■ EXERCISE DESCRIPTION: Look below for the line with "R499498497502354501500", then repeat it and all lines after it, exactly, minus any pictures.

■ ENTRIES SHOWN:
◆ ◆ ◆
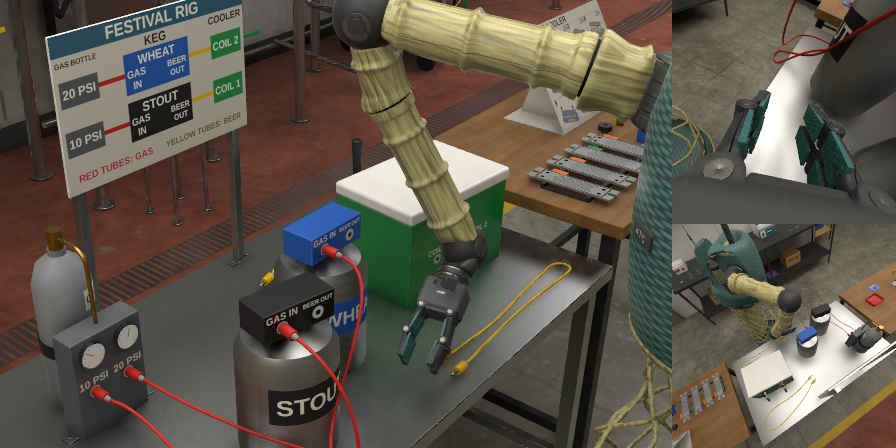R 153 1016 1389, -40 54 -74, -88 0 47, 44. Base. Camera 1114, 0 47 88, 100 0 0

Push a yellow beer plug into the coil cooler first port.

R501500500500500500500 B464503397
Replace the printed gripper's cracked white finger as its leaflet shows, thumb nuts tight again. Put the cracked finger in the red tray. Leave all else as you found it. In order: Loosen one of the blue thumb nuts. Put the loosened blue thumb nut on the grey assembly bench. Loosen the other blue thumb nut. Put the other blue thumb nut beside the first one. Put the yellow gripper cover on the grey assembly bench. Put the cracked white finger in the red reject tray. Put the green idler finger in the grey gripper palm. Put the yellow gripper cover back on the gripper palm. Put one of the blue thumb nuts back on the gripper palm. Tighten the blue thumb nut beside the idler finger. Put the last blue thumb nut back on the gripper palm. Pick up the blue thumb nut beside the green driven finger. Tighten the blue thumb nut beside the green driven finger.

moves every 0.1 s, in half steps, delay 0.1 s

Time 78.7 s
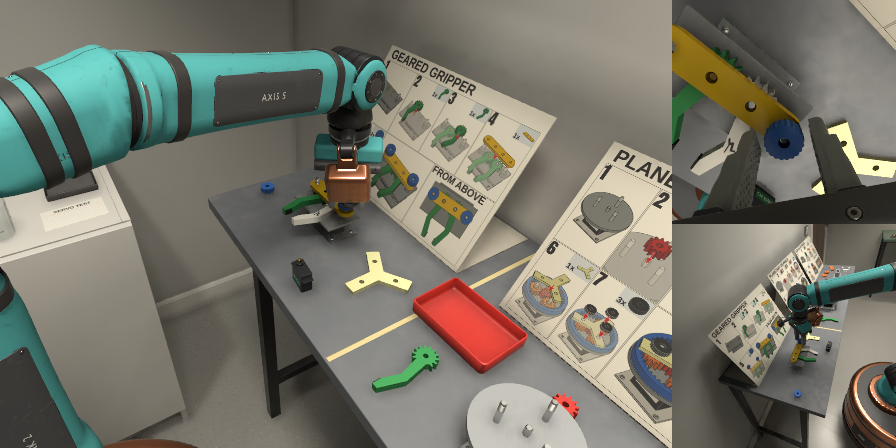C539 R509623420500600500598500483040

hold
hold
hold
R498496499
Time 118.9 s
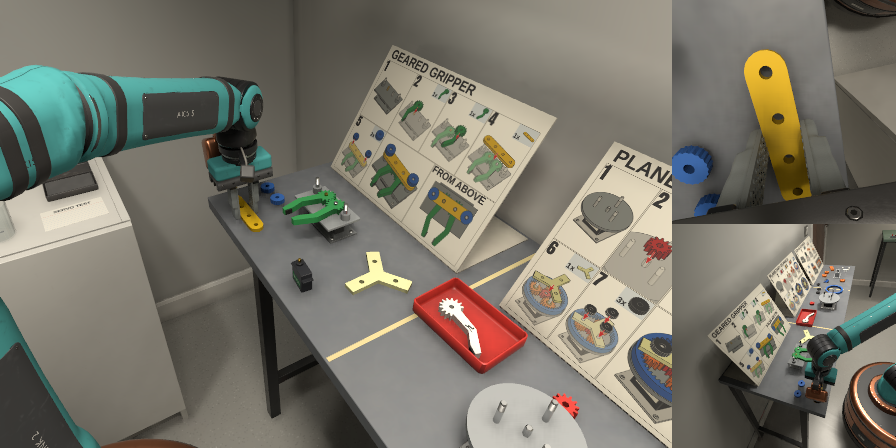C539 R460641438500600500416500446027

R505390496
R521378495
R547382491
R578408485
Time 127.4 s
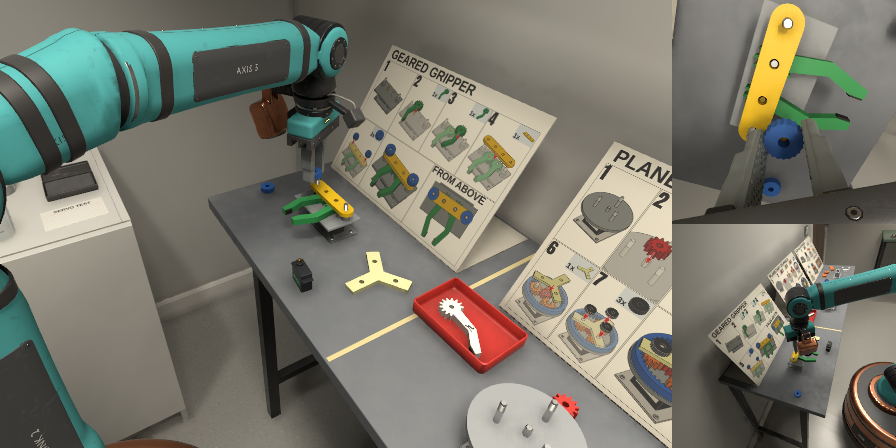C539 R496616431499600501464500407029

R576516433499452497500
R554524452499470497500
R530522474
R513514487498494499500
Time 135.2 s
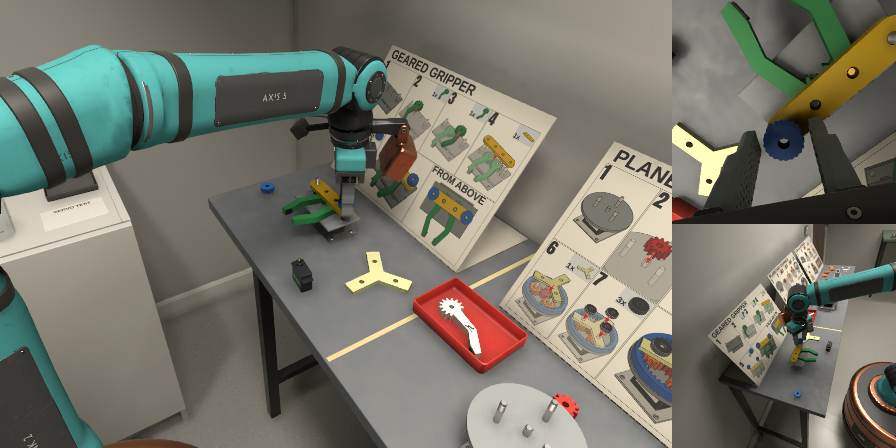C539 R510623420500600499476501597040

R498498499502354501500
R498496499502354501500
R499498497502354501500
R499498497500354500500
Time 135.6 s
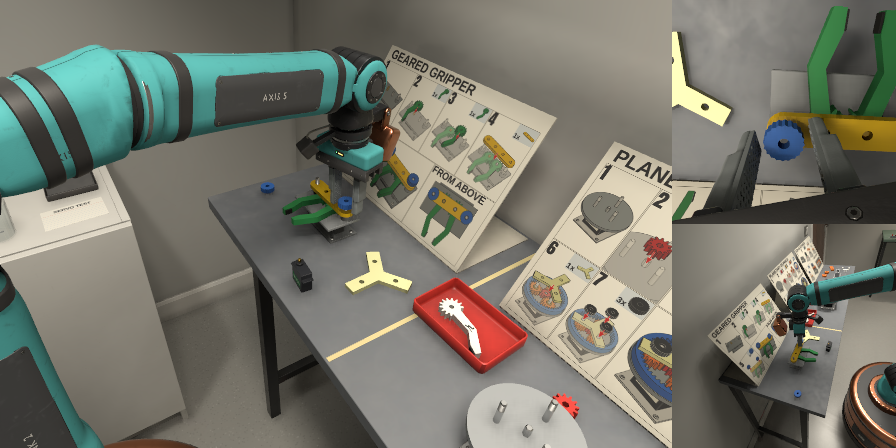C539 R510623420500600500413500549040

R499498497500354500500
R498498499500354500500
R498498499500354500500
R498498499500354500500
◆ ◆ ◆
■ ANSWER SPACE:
R499498497502354501500
R499498497500354500500
Time 135.6 s
C539 R510623420500600500413500549040

R499498497500354500500
R498498499500354500500
R498498499500354500500
R498498499500354500500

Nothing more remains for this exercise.